Lawyers love theory. Regulators and consumers care about what you actually put on the page. That’s why walking through examples of sample CCPA privacy notice examples for businesses is far more helpful than restating the statute.

Since the CCPA took effect and the CPRA amendments kicked in (January 1, 2023, with enforcement ramping through 2024–2025), the California Privacy Protection Agency (CPPA) has made one thing very clear: notices must be specific, readable, and aligned with your real data practices. Boilerplate that doesn’t match reality is a liability, not a shield.

Below are concrete, sector‑specific examples you can adapt. They’re not one‑size‑fits‑all, but they show how to:

  • Identify categories of personal information in plain English
  • Link each category to a purpose for use and sharing
  • Explain sales and “sharing” for cross‑context behavioral advertising
  • Highlight consumer rights and how to use them
  • Keep the whole thing short enough that people might actually read it

For legal text and official definitions, you should keep the statute nearby. California’s Attorney General and the CPPA publish primary materials and regulations here:

  • California Attorney General CCPA page: https://oag.ca.gov/privacy/ccpa
  • California Privacy Protection Agency: https://cppa.ca.gov

Use those for the legal backbone; use the examples below for tone, structure, and practical drafting.


Retail website: example of a short CCPA notice at collection

Let’s start with an online retailer. Think clothing or home goods, selling nationwide but shipping a lot of orders into California.

Here is an example of a notice at collection you might show in a banner or overlay when a California user first lands on your site:

California Privacy Notice (Summary)
We collect personal information about you when you shop on our website, create an account, or contact us. The categories of personal information we collect in the last 12 months include:

  • Identifiers (like your name, email address, shipping address, and IP address)
  • Commercial information (like products you view, add to cart, or purchase)
  • Internet or network activity (like pages you visit and the type of device and browser you use)

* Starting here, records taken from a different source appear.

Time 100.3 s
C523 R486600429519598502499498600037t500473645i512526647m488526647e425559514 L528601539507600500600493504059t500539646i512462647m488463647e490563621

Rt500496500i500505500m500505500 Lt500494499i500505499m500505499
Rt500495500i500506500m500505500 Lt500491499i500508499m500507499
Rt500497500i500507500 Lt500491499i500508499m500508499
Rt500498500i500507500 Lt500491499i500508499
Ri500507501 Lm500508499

We use this information to process your orders, provide customer support, prevent fraud, and show you products and offers that may interest you. We share this information with service providers that help us run our website, process payments, deliver orders, and show ads.

We may “sell” or “share” your personal information for cross‑context behavioral advertising as those terms are defined under California law. You can limit this by clicking “Do Not Sell or Share My Personal Information” at the bottom of any page. For more details, including your rights to access, delete, or correct your information, please read our full California Privacy Policy.

This is one of the best examples for retailers because it:

  • Uses the statutory categories, but explains them in everyday language
  • Clearly flags that targeted advertising may count as a “sale” or “sharing”
  • Points to a more detailed CCPA privacy policy without overwhelming the user at first contact

If you’re looking for examples of sample CCPA privacy notice examples for businesses in ecommerce, this structure is a practical starting point.


SaaS startup: examples include a layered CCPA privacy policy

A B2B SaaS platform usually collects less obvious data than a retailer, but often tracks more behavior and uses more analytics tools. Here’s how a SaaS company might present a layered CCPA notice on its main privacy page.

High‑level summary section

California Privacy Summary for SaaS Users
In the last 12 months, we collected the following categories of personal information from California residents:

  • Identifiers (name, business email, IP address, account ID)
  • Professional or employment‑related information (job title, company)
  • Internet or network activity (log‑in history, feature usage, pages viewed)
  • Inferences drawn from your use of the service (such as feature adoption scores)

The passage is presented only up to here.